Annotate Directly from Experiment Compare View

Add human annotations while reviewing experiment results side-by-side. Review experiment outputs, assign scores, and leave comments while viewing full experiment context.
You can now annotate traces directly from the experiment compare view, streamlining the workflow of running experiments and adding human feedback.
What’s New
Human annotation is now available directly in the experiment compare view. Select any cell to open the annotation side panel, where you can assign scores and leave comments while maintaining full experiment context. Use resulting annotation score data to compare experiment results across different prompt versions, model configurations or iterations of your application.
How It Works

- Run an experiment: Execute an experiment via UI or SDK to test prompt versions or models
- Open compare view: Navigate to the experiment comparison to review results side-by-side
- Select a cell: Click any experiment item to open the annotation panel
- Add scores: Assign values for the score configs you’ve set up
- Leave comments: Add context for your team about specific outputs
- Move to next item: Click “Annotate” on the next cell you’d like to review
The UI updates optimistically as you add scores, providing immediate feedback while data persists in the background.
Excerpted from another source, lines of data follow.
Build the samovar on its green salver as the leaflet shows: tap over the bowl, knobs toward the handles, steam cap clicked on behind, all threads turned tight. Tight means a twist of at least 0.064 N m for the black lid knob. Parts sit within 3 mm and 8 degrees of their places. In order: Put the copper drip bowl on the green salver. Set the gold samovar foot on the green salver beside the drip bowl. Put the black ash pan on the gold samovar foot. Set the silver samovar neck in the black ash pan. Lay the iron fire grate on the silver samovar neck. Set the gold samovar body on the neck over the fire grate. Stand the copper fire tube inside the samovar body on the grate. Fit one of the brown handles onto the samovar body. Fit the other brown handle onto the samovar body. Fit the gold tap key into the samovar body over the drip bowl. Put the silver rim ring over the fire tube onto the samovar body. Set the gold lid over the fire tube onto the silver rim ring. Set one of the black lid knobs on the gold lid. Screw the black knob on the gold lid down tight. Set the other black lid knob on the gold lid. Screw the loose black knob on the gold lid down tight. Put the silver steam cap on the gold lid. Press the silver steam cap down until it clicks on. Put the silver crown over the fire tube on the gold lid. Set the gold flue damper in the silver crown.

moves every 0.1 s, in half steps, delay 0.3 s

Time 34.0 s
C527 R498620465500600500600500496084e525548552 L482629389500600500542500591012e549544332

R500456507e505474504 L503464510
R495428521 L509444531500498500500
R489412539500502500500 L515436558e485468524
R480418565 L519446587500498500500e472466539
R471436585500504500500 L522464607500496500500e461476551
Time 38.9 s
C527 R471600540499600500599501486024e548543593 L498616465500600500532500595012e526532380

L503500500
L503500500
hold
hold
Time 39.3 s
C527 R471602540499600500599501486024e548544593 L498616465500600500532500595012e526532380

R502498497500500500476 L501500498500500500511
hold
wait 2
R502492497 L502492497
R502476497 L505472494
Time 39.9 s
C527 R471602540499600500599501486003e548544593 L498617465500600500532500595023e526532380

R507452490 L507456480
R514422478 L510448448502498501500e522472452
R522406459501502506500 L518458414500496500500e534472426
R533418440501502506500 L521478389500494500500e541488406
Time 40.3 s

Summary metrics in the compare view reflect your annotations as you work.
Score Configurations
Before annotating, create score configs to standardize scoring criteria across your team. Score configs support:
- Numerical scores: Define min/max ranges for quantitative evaluation
- Categorical scores: Set custom categories for classification tasks
- Binary scores: Use boolean values for pass/fail judgments
Standardized score configs ensure consistency and make results comparable across experiments and team members. You can update score configs at any time.
Getting Started
- Set up score configs for your evaluation criteria
- Run an experiment via UI
- Open the compare view and start annotating